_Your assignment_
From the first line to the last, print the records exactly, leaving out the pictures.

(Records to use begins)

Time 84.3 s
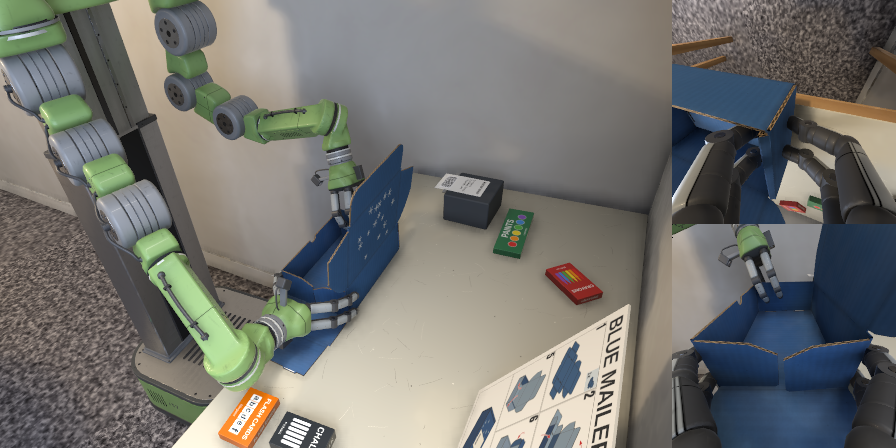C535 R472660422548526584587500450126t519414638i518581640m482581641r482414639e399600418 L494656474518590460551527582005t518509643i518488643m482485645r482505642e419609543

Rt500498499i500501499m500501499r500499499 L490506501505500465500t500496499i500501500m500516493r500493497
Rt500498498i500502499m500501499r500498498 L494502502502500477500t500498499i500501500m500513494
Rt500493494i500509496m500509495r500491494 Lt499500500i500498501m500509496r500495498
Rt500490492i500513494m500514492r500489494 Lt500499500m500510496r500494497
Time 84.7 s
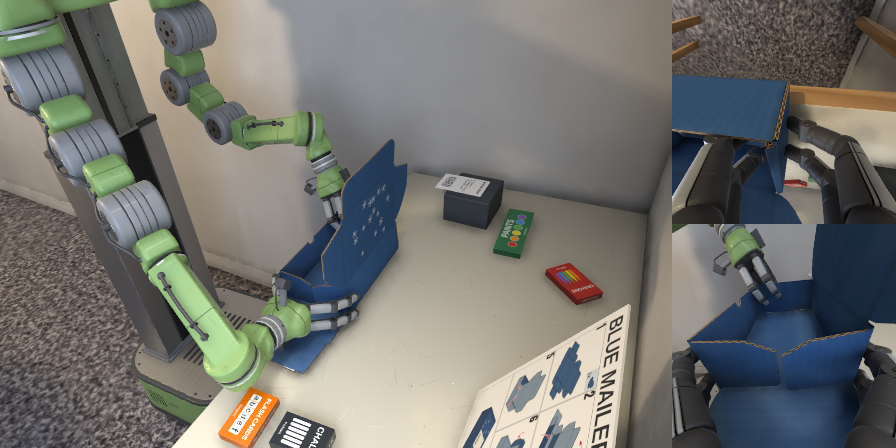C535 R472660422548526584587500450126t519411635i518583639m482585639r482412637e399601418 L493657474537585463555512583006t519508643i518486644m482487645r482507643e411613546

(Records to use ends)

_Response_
Time 84.3 s
C535 R472660422548526584587500450126t519414638i518581640m482581641r482414639e399600418 L494656474518590460551527582005t518509643i518488643m482485645r482505642e419609543

Rt500498499i500501499m500501499r500499499 L490506501505500465500t500496499i500501500m500516493r500493497
Rt500498498i500502499m500501499r500498498 L494502502502500477500t500498499i500501500m500513494
Rt500493494i500509496m500509495r500491494 Lt499500500i500498501m500509496r500495498
Rt500490492i500513494m500514492r500489494 Lt500499500m500510496r500494497
Time 84.7 s
C535 R472660422548526584587500450126t519411635i518583639m482585639r482412637e399601418 L493657474537585463555512583006t519508643i518486644m482487645r482507643e411613546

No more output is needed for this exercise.